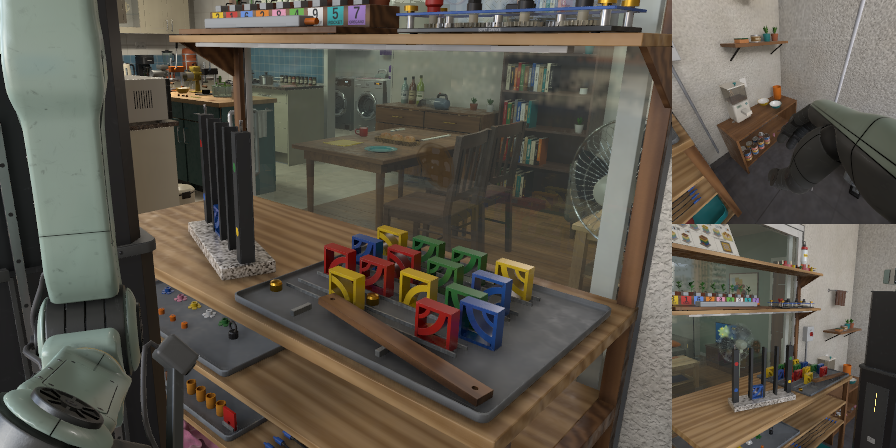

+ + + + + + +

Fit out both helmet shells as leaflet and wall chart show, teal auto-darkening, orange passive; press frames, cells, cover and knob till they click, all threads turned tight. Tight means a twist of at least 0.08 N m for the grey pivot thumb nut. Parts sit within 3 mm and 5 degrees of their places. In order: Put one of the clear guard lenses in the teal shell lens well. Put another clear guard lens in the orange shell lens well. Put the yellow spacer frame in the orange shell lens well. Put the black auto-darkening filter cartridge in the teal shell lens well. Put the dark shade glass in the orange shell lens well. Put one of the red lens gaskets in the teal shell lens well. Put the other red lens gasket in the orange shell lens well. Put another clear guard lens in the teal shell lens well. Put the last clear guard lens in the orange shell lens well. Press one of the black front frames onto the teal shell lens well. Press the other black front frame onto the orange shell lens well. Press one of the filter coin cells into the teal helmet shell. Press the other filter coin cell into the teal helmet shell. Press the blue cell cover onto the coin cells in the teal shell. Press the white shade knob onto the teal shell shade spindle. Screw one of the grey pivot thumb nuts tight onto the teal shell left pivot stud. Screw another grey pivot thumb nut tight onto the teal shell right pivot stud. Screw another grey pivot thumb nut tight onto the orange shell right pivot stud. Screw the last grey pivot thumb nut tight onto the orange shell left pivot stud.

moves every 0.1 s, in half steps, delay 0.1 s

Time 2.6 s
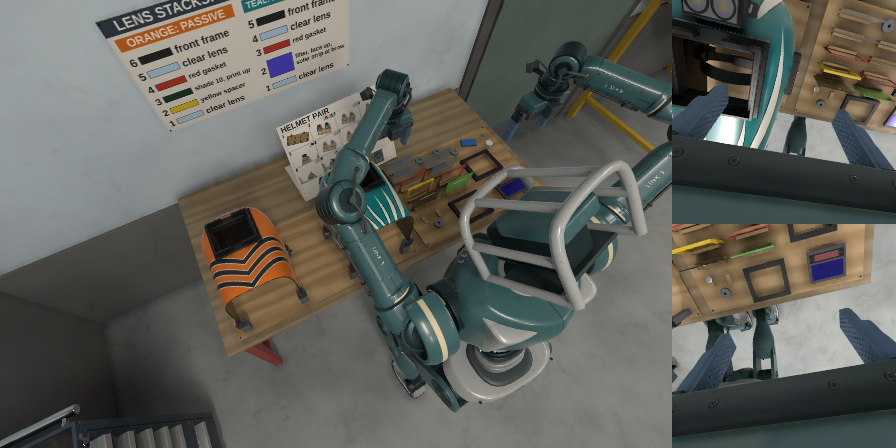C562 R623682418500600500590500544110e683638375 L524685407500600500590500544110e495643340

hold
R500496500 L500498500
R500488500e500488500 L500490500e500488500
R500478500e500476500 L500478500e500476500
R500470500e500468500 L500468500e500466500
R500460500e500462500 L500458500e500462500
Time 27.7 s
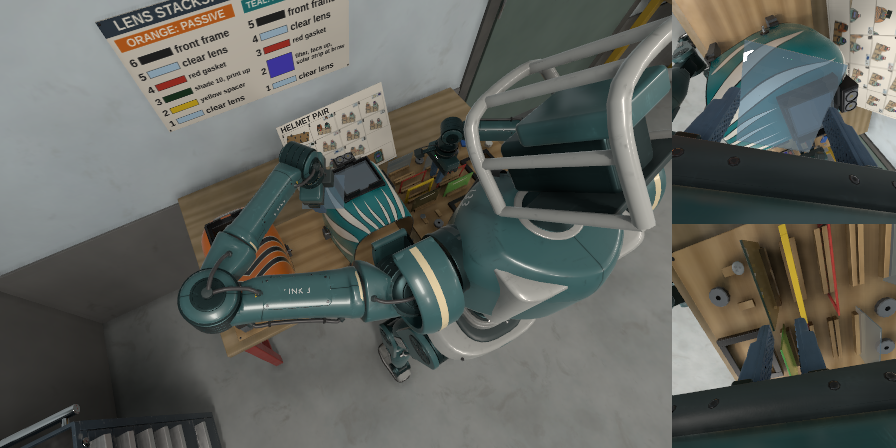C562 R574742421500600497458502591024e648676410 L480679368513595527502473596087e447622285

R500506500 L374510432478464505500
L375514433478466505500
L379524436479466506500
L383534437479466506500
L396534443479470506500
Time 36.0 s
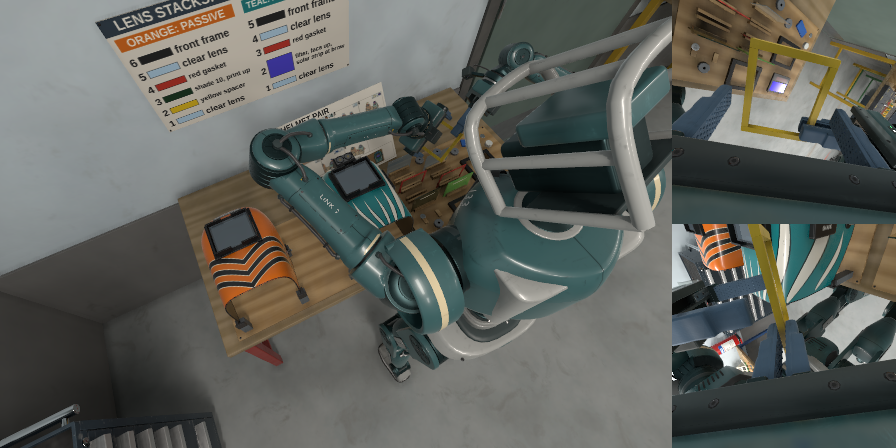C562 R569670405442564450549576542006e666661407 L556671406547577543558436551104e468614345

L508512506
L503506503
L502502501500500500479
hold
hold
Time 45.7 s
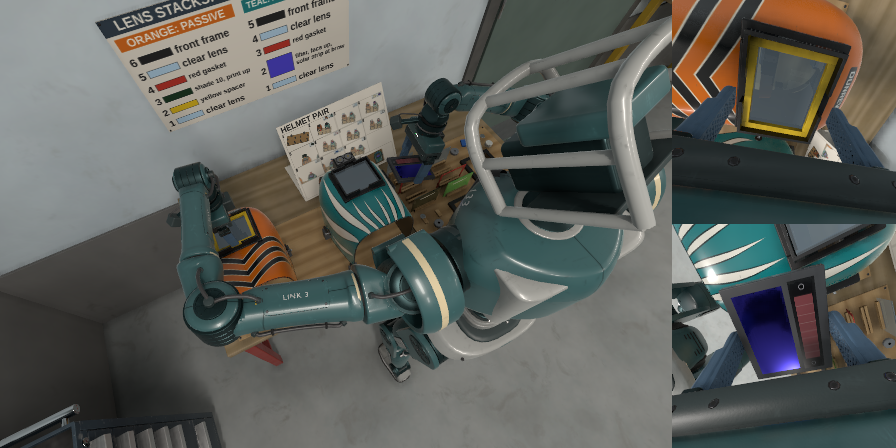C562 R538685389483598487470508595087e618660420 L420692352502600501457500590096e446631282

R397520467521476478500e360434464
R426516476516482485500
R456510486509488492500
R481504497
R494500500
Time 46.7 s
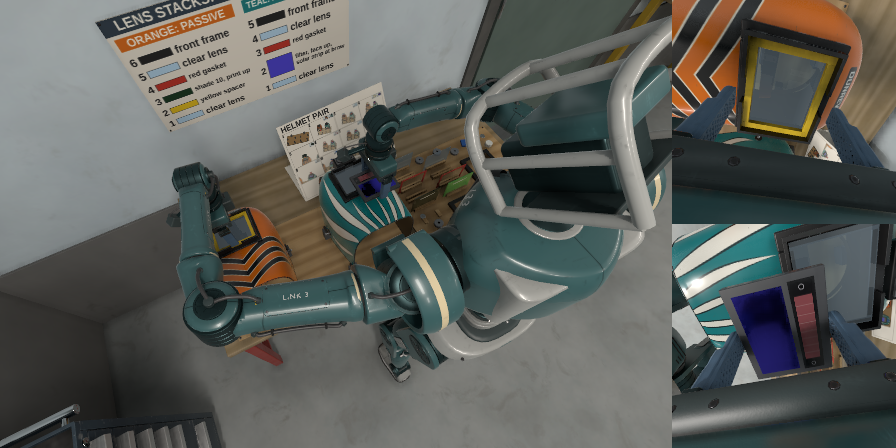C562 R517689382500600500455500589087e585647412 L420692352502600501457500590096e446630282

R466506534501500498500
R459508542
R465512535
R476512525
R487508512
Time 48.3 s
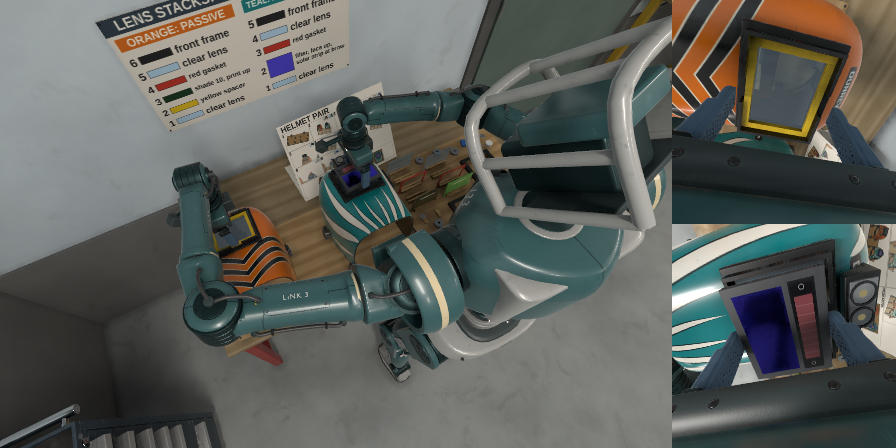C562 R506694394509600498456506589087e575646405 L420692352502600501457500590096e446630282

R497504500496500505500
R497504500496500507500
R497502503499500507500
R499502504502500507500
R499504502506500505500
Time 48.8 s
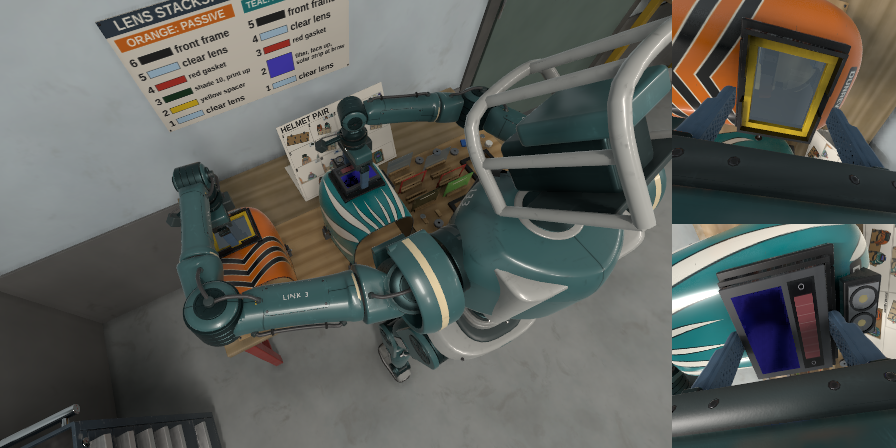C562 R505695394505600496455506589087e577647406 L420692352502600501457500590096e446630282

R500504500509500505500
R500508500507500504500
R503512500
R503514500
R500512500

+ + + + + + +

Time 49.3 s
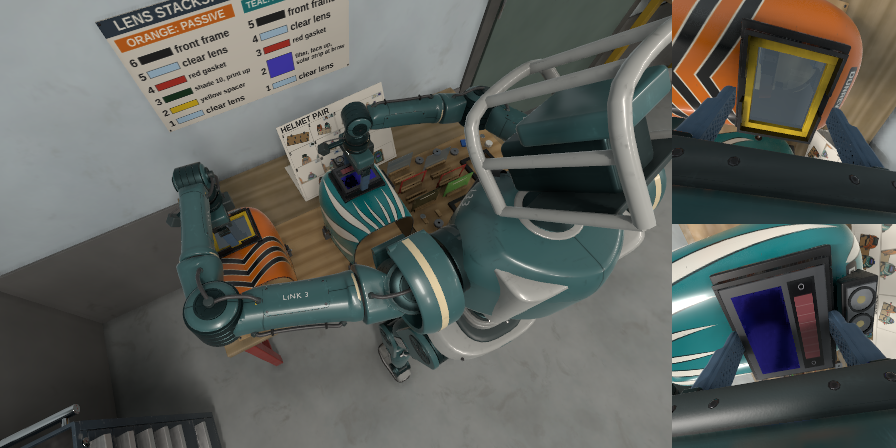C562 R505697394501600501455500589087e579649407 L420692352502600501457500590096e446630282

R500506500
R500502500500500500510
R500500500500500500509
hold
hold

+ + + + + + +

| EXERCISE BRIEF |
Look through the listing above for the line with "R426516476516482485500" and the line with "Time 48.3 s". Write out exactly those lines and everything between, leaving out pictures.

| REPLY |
R426516476516482485500
R456510486509488492500
R481504497
R494500500
Time 46.7 s
C562 R517689382500600500455500589087e585647412 L420692352502600501457500590096e446630282

R466506534501500498500
R459508542
R465512535
R476512525
R487508512
Time 48.3 s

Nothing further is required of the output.